My question is similar to this, but I'm looking for something R
specific. I've got a data.frame of tens of thousands of addresses and need to pull out the postcodes. Postcodes are in the UK and formatted {LETTER_LETTER_DIGIT LETTER_LETTER_DIGIT}. Similar to the following:
"8, Longbow Close,\r\nHarlescott Lane,\r\nShrewsbury,\r\nEngland,\r\nSY1 3GZ"
I've used variations of this code with stringr
to no avail:
str_extract('^(\\[Gg]\\[Ii]\\[Rr] 0\\[Aa]{2})|(((\\[A-Za-z]\\[0-9]{1,2})|((\\
[A-Za-z]\\[A-Ha-hJ-Yj-y]\\[0-9]{1,2})|((\\[AZa-z]\\[0-9]\\[A-Za-z])|(\\[A-Za-
z]\\[A-Ha-hJ-Yj-y]\\[0-9]?\\[A-Za-z]))))\\[0-9]\\[A-Za-z]{2})$',alfa$Address)
The ^
and $
anchors require the pattern to match the whole string. You may wrap the pattern with \b(?:<pattern>)\b
to match those codes as whole words (\b
is a word boundary). Besides, the character classes are "ruined" since you escaped their [
starting bracket (\[
matches literal [
chars). Also, swap the arguments, the first one is input, the second one is the regex. Also, to get all matches, you need to use str_extract_all
rather than str_extract
.
You may fix the code like this:
library(stringr)
txt <- "8, Longbow Close,\r\nHarlescott Lane,\r\nShrewsbury,\r\nEngland,\r\nSY1 3GZ"
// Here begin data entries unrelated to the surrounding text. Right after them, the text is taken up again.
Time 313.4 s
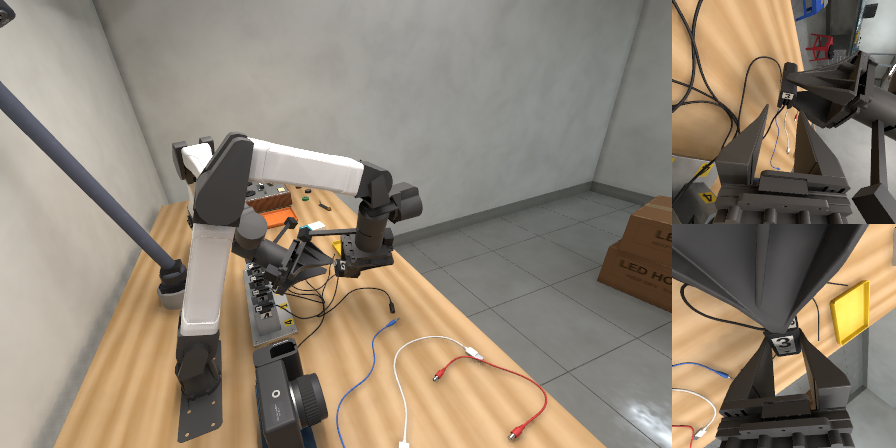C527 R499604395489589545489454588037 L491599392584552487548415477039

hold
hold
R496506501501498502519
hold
pattern <- "\\b(?:([Gg][Ii][Rr] 0[Aa]{2})|((([A-Za-z][0-9]{1,2})|(([A-Za-z][A-Ha-hJ-Yj-y][0-9]{1,2})|(([A-Za-z][0-9][A-Za-z])|([A-Za-z][A-Ha-hJ-Yj-y][0-9]?[A-Za-z]))))\\s?[0-9][A-Za-z]{2}))\\b"
str_extract_all(txt, pattern)
# => [[1]]
# [1] "SY1 3GZ"